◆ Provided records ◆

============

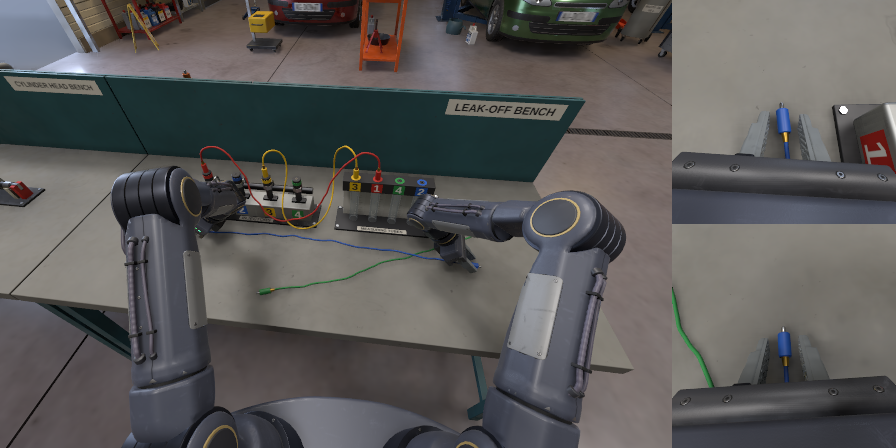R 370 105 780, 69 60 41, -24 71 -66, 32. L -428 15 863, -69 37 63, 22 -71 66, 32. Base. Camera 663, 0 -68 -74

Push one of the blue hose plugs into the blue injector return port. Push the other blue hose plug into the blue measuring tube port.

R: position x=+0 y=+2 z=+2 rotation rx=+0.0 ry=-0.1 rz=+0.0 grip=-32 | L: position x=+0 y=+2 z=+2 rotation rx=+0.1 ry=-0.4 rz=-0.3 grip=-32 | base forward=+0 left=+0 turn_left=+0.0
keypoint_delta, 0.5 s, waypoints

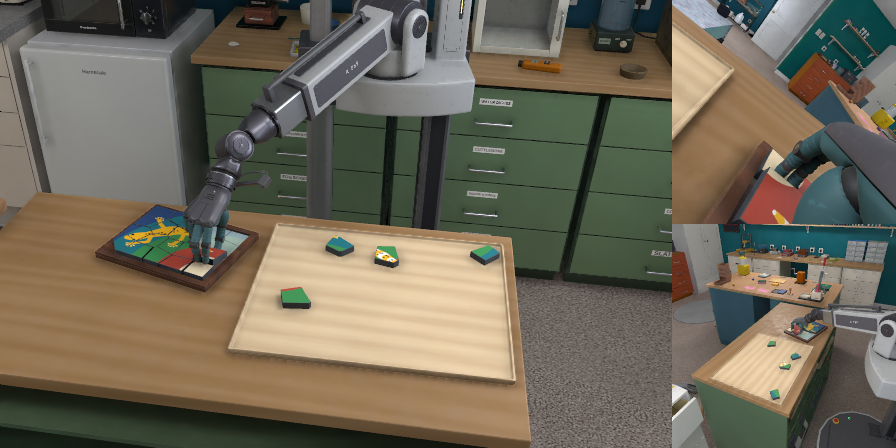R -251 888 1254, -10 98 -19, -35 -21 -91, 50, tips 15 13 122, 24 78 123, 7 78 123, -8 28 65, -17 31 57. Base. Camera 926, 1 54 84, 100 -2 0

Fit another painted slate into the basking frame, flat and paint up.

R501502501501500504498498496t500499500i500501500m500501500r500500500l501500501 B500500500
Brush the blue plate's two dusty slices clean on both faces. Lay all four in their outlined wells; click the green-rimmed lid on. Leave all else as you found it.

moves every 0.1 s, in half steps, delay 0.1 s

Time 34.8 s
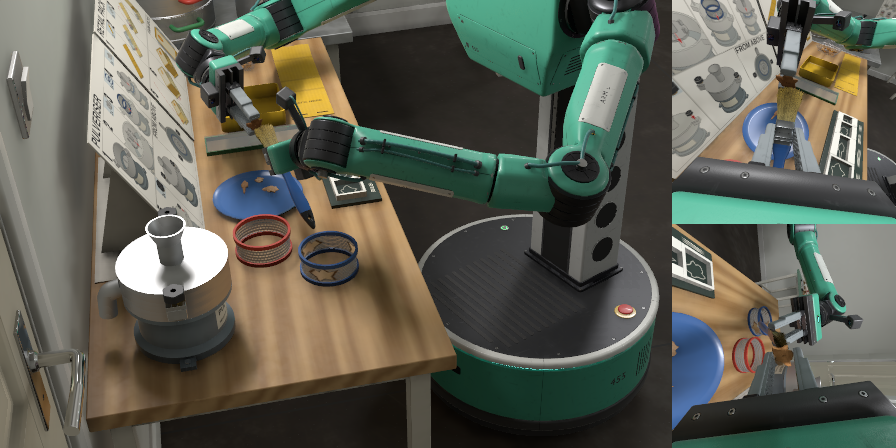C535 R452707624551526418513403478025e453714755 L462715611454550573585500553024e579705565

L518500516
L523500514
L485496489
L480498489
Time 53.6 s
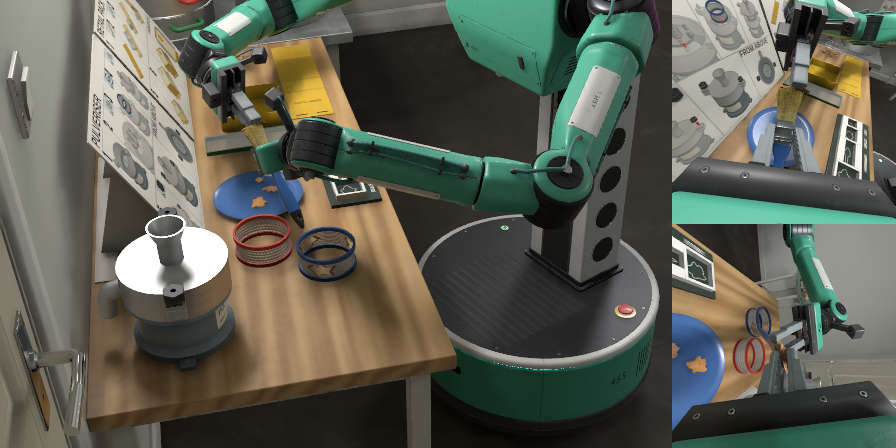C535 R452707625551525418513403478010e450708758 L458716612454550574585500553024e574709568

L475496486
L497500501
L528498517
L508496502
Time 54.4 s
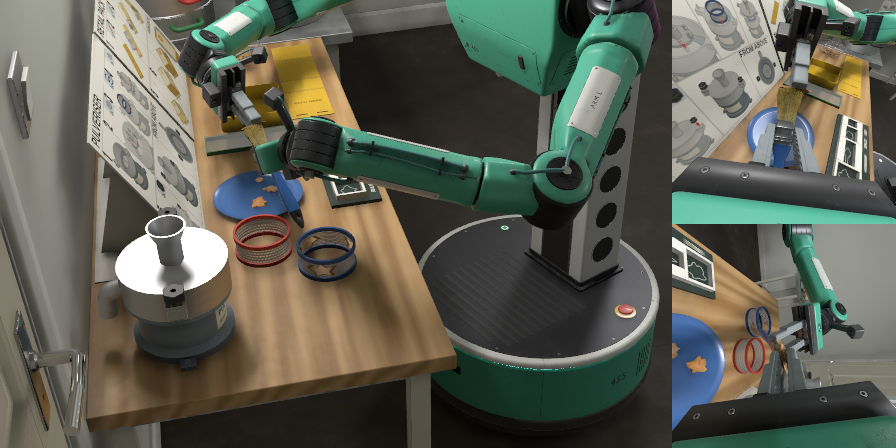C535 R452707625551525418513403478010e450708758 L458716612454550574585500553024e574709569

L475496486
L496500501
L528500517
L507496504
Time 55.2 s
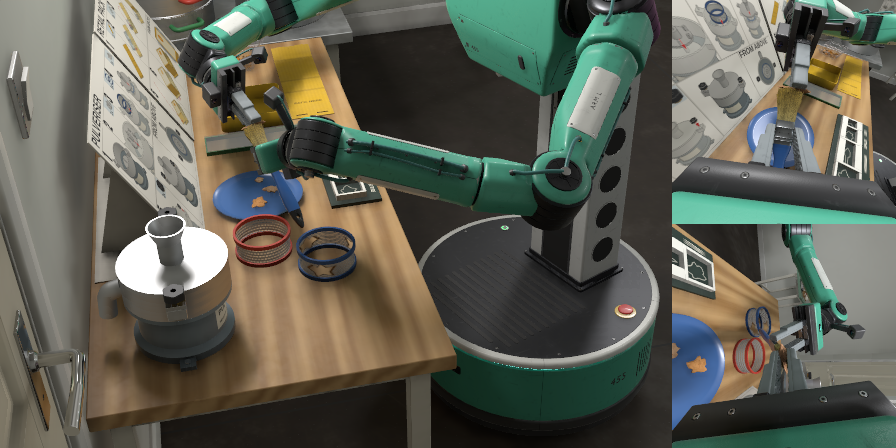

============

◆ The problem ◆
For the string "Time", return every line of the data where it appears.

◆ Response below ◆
Time 34.8 s
Time 53.6 s
Time 54.4 s
Time 55.2 s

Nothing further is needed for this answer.